Tuesday, August 19, 2025

Off-Broadway Play Review—“Gene & Gilda”

Gene & Gilda
Written by Cary Gitter
Directed by Joe Brancato
Performances through September 7, 2025
59 E 59Theatres, 59 East 59th Street, NYC
59e59.org

Jordan Kai Burnett and Jonathan Randell Silver in Gene & Gilda (photo: Carol Rosegg)

The romance of actors Gene Wilder and Gilda Radner is the stuff of showbiz legend. The beloved comedians, who met on the set of the 1982 flop Hanky Panky, had a relationship (and marriage) that ended prematurely in 1989 when Radner died of ovarian cancer. Now, the couple’s time together has been dramatized by playwright Cary Gitter as an accumulation of scenes that resemble both the sketches for which Radner was famous on Saturday Night Live and the alternately silly and memorable comic films Wilder starred in during his ’70s and ’80s heyday. 

Which isn't to say that Gene & Gilda is not entertaining. Gitter has done his homework, and his chronology of their passionate relationship provides moments that are genuinely amusing and, later, touching and tragic.

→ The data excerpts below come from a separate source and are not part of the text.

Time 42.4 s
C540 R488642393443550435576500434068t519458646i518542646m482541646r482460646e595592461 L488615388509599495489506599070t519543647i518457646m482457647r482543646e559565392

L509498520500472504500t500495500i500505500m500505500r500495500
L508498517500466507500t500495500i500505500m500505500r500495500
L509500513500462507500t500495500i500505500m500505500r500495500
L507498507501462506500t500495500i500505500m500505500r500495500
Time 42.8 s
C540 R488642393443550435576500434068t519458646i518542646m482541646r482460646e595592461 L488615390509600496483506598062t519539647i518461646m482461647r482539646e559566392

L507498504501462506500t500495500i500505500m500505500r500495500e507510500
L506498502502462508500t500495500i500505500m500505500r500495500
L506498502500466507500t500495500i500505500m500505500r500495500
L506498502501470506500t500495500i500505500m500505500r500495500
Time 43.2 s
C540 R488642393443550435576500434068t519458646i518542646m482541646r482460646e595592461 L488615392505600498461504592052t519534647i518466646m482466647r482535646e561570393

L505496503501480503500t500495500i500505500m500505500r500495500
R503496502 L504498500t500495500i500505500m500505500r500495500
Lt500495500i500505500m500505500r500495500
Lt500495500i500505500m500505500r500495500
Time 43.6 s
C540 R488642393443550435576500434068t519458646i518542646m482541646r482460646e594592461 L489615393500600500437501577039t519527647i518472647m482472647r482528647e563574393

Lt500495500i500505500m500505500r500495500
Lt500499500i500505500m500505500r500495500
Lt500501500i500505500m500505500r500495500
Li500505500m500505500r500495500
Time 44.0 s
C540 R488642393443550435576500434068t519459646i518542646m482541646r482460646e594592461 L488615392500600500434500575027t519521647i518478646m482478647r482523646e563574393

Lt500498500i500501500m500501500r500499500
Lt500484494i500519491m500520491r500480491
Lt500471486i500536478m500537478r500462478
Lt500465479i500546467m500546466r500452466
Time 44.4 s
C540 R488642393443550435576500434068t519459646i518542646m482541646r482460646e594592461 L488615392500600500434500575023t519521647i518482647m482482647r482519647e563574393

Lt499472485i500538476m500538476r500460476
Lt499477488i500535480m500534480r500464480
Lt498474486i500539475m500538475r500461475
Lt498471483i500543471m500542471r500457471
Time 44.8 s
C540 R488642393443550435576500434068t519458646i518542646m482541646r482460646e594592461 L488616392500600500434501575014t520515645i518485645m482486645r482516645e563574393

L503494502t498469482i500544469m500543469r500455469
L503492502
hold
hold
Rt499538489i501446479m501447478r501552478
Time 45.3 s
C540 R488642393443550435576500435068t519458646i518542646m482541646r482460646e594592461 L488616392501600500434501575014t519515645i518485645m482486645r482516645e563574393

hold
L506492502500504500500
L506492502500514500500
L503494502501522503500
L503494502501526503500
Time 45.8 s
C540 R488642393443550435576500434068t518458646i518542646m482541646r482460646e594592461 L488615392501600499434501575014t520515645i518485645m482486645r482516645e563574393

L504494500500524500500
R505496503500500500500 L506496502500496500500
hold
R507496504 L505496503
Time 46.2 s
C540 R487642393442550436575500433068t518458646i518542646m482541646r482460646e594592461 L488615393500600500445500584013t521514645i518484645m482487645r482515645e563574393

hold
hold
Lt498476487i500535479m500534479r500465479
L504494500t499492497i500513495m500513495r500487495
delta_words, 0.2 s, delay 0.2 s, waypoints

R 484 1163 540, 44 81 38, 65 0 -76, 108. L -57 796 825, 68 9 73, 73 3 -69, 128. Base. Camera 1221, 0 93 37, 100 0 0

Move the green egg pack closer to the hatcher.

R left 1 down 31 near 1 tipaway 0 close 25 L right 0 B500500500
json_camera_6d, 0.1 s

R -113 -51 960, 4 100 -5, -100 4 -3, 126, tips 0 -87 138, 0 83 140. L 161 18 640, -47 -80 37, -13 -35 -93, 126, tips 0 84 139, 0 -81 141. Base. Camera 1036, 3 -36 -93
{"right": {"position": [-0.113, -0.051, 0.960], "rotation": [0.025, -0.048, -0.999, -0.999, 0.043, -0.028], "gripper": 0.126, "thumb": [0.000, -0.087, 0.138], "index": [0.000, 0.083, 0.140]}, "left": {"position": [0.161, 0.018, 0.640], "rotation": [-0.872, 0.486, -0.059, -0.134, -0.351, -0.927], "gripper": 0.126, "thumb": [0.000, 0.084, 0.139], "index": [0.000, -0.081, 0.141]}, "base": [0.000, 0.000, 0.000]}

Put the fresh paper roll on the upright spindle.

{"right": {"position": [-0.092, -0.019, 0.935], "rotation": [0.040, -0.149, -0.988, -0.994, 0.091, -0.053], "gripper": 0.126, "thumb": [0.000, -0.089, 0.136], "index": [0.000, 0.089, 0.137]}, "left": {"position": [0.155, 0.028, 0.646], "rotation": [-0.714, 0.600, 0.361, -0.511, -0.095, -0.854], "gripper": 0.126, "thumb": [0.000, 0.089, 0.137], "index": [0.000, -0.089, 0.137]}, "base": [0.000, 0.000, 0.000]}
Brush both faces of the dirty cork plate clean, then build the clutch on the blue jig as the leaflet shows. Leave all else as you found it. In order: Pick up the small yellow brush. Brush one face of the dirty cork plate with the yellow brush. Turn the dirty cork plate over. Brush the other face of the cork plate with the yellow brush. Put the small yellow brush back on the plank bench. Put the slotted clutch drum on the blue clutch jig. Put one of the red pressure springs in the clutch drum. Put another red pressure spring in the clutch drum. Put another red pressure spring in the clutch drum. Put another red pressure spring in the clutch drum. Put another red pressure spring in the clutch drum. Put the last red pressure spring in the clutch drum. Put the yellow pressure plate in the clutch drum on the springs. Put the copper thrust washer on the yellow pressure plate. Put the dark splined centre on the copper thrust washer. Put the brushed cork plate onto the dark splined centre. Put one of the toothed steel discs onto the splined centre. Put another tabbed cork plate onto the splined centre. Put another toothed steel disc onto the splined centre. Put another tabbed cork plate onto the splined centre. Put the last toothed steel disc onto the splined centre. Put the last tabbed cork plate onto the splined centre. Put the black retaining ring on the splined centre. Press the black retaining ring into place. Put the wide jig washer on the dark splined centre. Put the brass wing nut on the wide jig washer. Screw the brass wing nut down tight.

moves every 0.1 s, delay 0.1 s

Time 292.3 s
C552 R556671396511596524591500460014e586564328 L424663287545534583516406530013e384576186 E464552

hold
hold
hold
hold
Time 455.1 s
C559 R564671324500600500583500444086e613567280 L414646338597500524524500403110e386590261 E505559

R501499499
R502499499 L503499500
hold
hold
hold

His script also dutifully checks off allusions to—and recreations of—Radner’s beloved SNL characters Lisa Loopner, Candy Slice, Baba Wawa, Roseanne Roseannadanna and Emily Litella, along with bits from Wilder’s big-screen hits Young Frankenstein and The Producers. The downside is that those riffs on the couple’s greatest hits are ready made for nods and easy laughs of recognition, while the framing device of Wilder being interviewed by Dick Cavett breaks the play into bumpily sitcomish segments that are only partially resolved by director Joe Brancato.

Happily, Brancato has resourceful performers to help smooth over much of the rest. As Gene, Jonathan Randell Silver, although at times simply a superior impersonation rather than a characterization, does a good job of catching the almost offhand neuroticism in the actor’s demeanor. And Jordan Kai Burnett gives a beautifully three-dimensional portrait of Gilda, showing her comic brilliance alongside her endlessly charming innocence. Burnett also handles the various impressions of Gilda’s characters with comic aplomb, never getting hung up even during a whipsaw scene when she speeds through several of them in a crazy sort of conversation.

Silver and Burnett play off each other—and even dance together—well enough to provide an extra dimension to this fateful romance that Gitter’s play sometimes lacks.